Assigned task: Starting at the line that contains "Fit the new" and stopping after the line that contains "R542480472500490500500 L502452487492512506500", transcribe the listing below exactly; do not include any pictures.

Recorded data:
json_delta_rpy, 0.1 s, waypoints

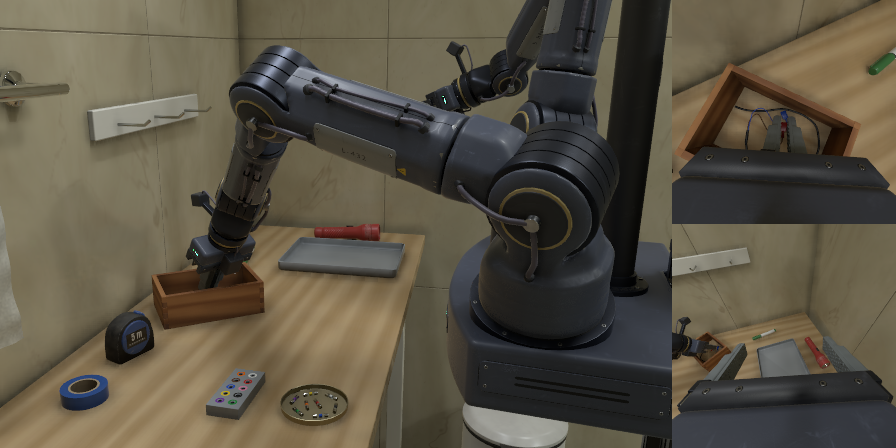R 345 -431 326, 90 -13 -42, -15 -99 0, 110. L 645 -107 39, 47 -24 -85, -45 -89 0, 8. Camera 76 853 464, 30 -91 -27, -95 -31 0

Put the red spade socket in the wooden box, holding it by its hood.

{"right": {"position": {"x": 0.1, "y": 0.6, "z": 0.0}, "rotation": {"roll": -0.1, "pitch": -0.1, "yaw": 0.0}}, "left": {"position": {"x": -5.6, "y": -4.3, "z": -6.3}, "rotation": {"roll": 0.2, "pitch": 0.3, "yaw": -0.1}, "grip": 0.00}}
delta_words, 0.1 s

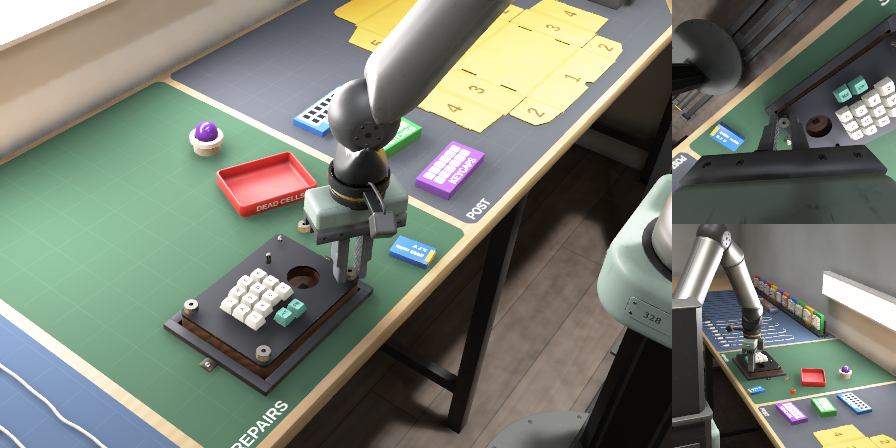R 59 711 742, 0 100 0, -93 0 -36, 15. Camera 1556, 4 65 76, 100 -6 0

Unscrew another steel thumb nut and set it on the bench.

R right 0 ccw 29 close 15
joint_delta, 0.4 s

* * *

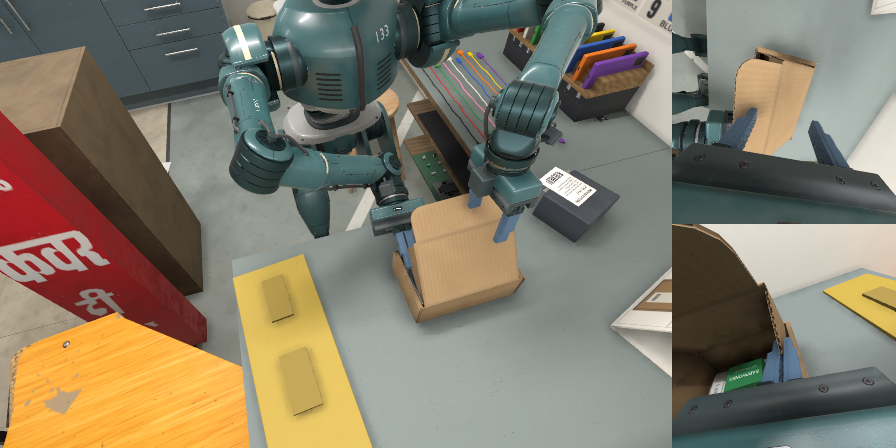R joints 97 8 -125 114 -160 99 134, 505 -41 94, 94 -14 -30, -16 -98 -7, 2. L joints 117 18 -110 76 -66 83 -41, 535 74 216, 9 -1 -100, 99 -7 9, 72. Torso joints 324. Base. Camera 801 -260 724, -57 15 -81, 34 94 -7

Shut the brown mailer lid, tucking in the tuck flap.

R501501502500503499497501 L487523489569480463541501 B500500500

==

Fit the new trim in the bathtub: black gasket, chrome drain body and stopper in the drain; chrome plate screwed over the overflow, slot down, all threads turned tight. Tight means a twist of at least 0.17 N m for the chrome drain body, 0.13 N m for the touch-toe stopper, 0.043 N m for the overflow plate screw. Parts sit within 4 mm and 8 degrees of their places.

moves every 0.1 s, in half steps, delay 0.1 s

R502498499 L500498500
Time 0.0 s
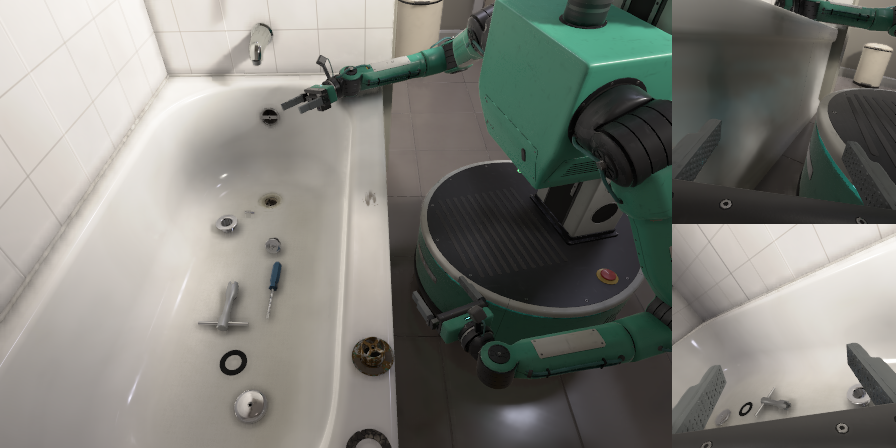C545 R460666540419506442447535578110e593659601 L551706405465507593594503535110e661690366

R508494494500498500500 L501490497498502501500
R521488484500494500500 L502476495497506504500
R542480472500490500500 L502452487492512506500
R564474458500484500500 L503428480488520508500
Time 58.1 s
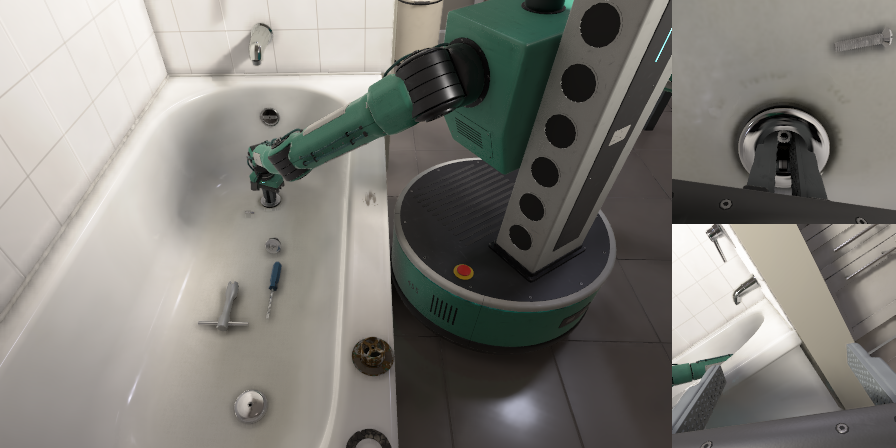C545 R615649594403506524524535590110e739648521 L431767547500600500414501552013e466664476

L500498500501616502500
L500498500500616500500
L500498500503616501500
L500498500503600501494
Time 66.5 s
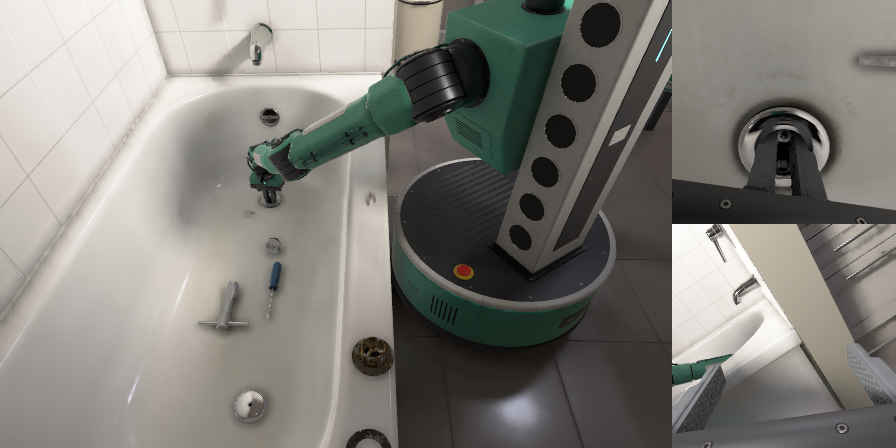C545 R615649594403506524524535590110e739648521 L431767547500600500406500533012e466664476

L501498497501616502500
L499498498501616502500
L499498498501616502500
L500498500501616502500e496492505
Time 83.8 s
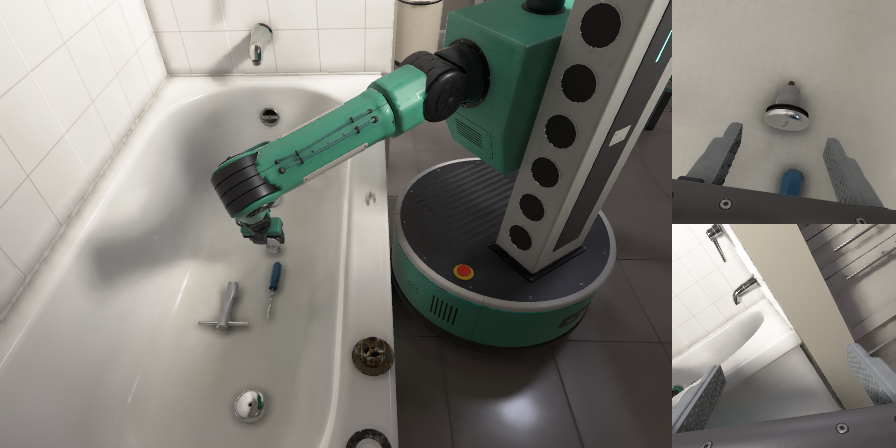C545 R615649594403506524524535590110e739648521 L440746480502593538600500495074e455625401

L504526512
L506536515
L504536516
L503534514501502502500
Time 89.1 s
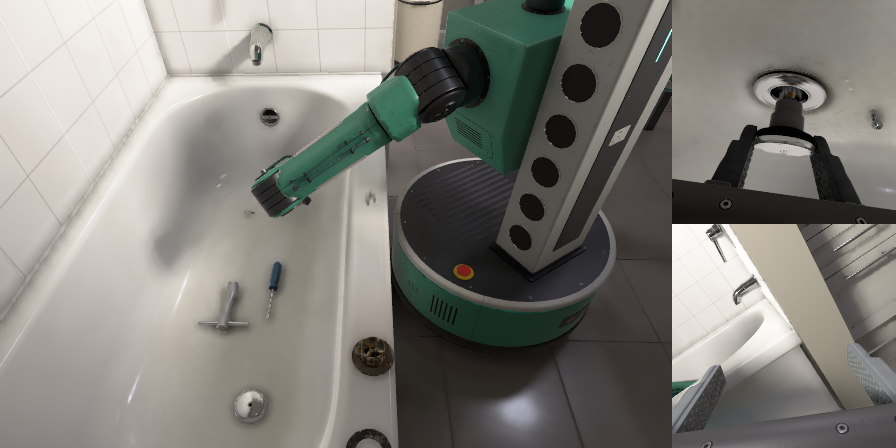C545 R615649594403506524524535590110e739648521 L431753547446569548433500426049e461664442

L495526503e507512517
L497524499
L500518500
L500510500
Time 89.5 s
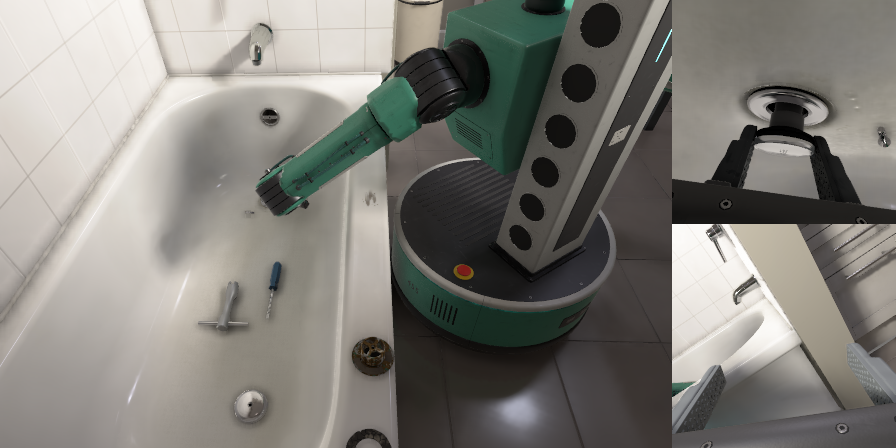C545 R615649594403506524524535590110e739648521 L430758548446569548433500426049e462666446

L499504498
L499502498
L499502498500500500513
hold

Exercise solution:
Fit the new trim in the bathtub: black gasket, chrome drain body and stopper in the drain; chrome plate screwed over the overflow, slot down, all threads turned tight. Tight means a twist of at least 0.17 N m for the chrome drain body, 0.13 N m for the touch-toe stopper, 0.043 N m for the overflow plate screw. Parts sit within 4 mm and 8 degrees of their places.

moves every 0.1 s, in half steps, delay 0.1 s

R502498499 L500498500
Time 0.0 s
C545 R460666540419506442447535578110e593659601 L551706405465507593594503535110e661690366

R508494494500498500500 L501490497498502501500
R521488484500494500500 L502476495497506504500
R542480472500490500500 L502452487492512506500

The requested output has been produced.